At the beginning of February, I began reading “If Beale Street Could Talk” by James Baldwin.
The first 100 pages were slow but worthwhile as Baldwin developed the characters. By the second 100 pages, the story had really started to cook.
Baldwin was masterfully jumping from time period to time period, revealing why Tish and Fonny were in love, why Fonny was in prison, and what the families of the lovers were doing to try and get Fonny out.
Then my editor went on vacation for three weeks, cashing in an overflow of personal time that had built up due to the pandemic.
My rhythm was broken and “Beale Street” sat unread.
Two weeks into my editor’s vacation, I waxed up my skis for the 20-kilometer freestyle at the fifth annual Tour of Tsalteshi.
Songs on the drive to the race are very important.
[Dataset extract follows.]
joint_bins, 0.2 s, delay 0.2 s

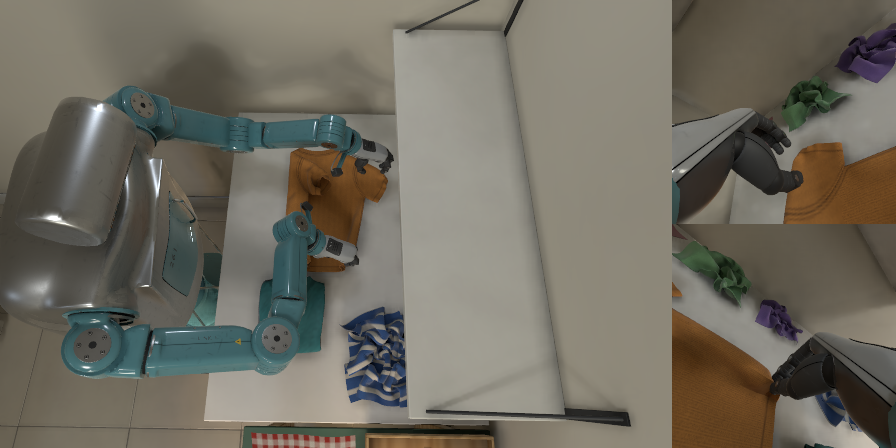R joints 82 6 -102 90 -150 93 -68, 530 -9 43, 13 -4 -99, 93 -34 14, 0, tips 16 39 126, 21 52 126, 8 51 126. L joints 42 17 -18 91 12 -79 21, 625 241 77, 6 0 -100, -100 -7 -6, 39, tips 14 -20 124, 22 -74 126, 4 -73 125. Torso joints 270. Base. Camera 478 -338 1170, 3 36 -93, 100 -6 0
On this day, I had chosen “Over the Hills and Far Away” off Led Zeppelin’s live album “The Song Remains the Same.”
“When you listen to it, you can hear what each individual person is putting into that, and how two will be bonding with two, and two here, and three, and all four, and it’s just this weave,” Zeppelin guitarist Jimmy Page said in a 2012 Charlie Rose interview of the band’s success.
“Over the Hills and Far Away” is a prime example. The first 52 seconds are devoted to a guitar intro by Page — sad, wistful, but bounding toward optimistic and uplifting.
The next 37 seconds are just Page and vocalist Robert Plant, with the duo starting flirtatious and gradually building to the crashing entrance of the backbone of the band — bassist John Paul Jones and drummer John Bonham.
And then … nothing.
I looked down at my phone. My editor was calling. She was headed to Chicago and needed a photo of the vaccine card in her work desk to get into the Art Institute of Chicago.
Rhythm, again, broken.
I managed to shake loose of the call in time to make it to the start line. Conditions were fast and icy. I whirred through the first 10K as fast as I’d ever done it.
Locked in with a nice group of skiers with a hilly final 10K to come, I thought to myself, “This is going to be a fun race. For the first time since the pandemic started, I’m finally in a fun race again.”
And then … a group of about 15 lycra-clad skiers in front of me were scattering into the woods and ducking behind trees as a pissed off moose made a bluff charge on the trail.
After four or five minutes of trying to get the moose to yield, a group decision was made to use a bypass and leave about 600 meters of the course to the moose. By the time the race got going again, I found myself skiing in a pack of skiers who had caught up during the standoff.
A sustaining rhythm had once again been broken.
I did finish the race. I played the song on the drive home. I turned the final page on Baldwin’s classic a few days after my editor returned.
Alan Boraas, the late professor of anthropology at Kenai Peninsula College, once wrote: “In the card game of life, nature is the dealer. We don’t get to deal, we only get to react.”
That being said, I’m ready for life to get back into a more regular rhythm.